Szczególnym miejscem modlitwy Mojżesza
była Góra Synaj. Kiedy dowiedział się o bałwochwalstwie swego ludu, spodziewał
się kary ze strony Stwórcy. Obraz Boga, jaki nosił w swoim sercu spowodował, że
bał się Jego gniewu, dlatego modlił się: Odwróć
zapalczywość Twego gniewu i zaniechaj zła, jakie chcesz zesłać na Twój lud (Wj
32,12). Jego dialog ze Stwórcą był więc
dramatyczny. W swej obronnej argumentacji prorok przywołał miłość, wierność i
chwałę Najwyższego. Przede wszystkim chciał, by Bóg pamiętał o obietnicy danej
przodkom: Wspomnij na Abrahama, Izaaka i
Izraela, Twoje sługi, którym przysiągłeś na samego siebie, mówiąc do nich: «Uczynię
potomstwo wasze tak liczne jak gwiazdy niebieskie, i całą ziemię, o której
mówiłem, dam waszym potomkom, i posiądą ją na wieki!» (Wj 32,13). Po tej duchowej
walce Mojżesz otrzymał światło i pokój wewnętrzny, iż lud nie będzie ukarany. W
Biblii zostało to ujęte w podsumowującym zdaniu: Wówczas to Pan zaniechał zła, jakie zamierzał zesłać na swój lud (Wj
32,12). Zapis ten deformuje jednak prawdziwy obraz Boga. Można bowiem odnieść
wrażenie, że Mojżesz (jako „zwinny adwokat” ludu) przekonał surowego Boga-Władcę
o tym, żeby Ten przebaczył Izraelitom. Jak to wyjaśnić? Zapis powstał na miarę panującej
mentalności oraz stopnia dojrzałości duchowej autora (-ów) biblijnych. Pozornie wygląda na to, że Bóg zmienił
zdanie, a tak naprawdę to Mojżesz zmienił swoją opinię o Bogu: w Bogu
zagniewanym odkrył Boga przebaczającego. (…) Mojżesz podczas modlitwy odkrył prawdziwe
oblicze Boga i potrafił właściwie odczytać grzech swojego ludu.[1]
Współczesnym Mojżeszem jest nie tylko ten,
kto modli się żarliwie prosząc Boga o pomoc w ważnych sprawach społecznych.
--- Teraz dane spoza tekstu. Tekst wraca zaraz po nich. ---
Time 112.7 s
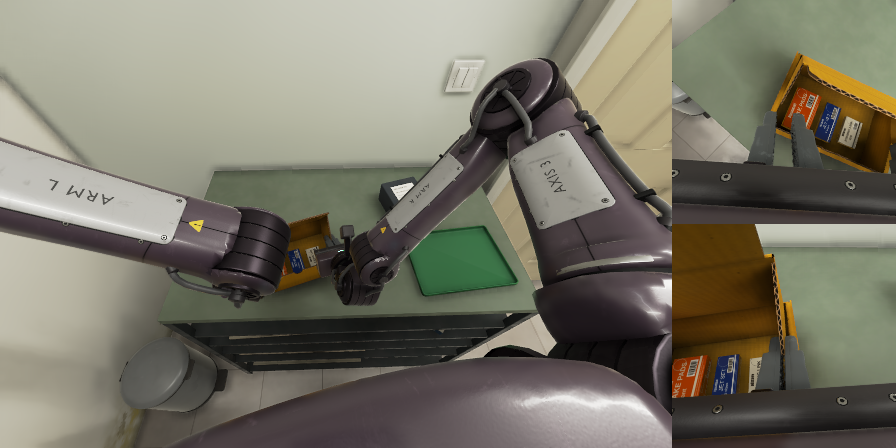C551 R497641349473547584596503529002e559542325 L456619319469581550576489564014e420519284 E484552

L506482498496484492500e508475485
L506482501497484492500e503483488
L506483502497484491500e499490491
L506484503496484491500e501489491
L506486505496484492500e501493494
Jest nim przede wszystkim człowiek, który podczas modlitwy otwiera serce na
łaskę i, poddając się Duchowi Świętemu, przemienia swoje myśli i życie (metanoia).
Pozdrawiam,
Marta.
[1]
O. Jerzy W. Gogola, Od objawienia do zjednoczenia. Wykład
teologii modlitwy, Wyd. Karmelitów Bosych, Kraków 2005, s. 44.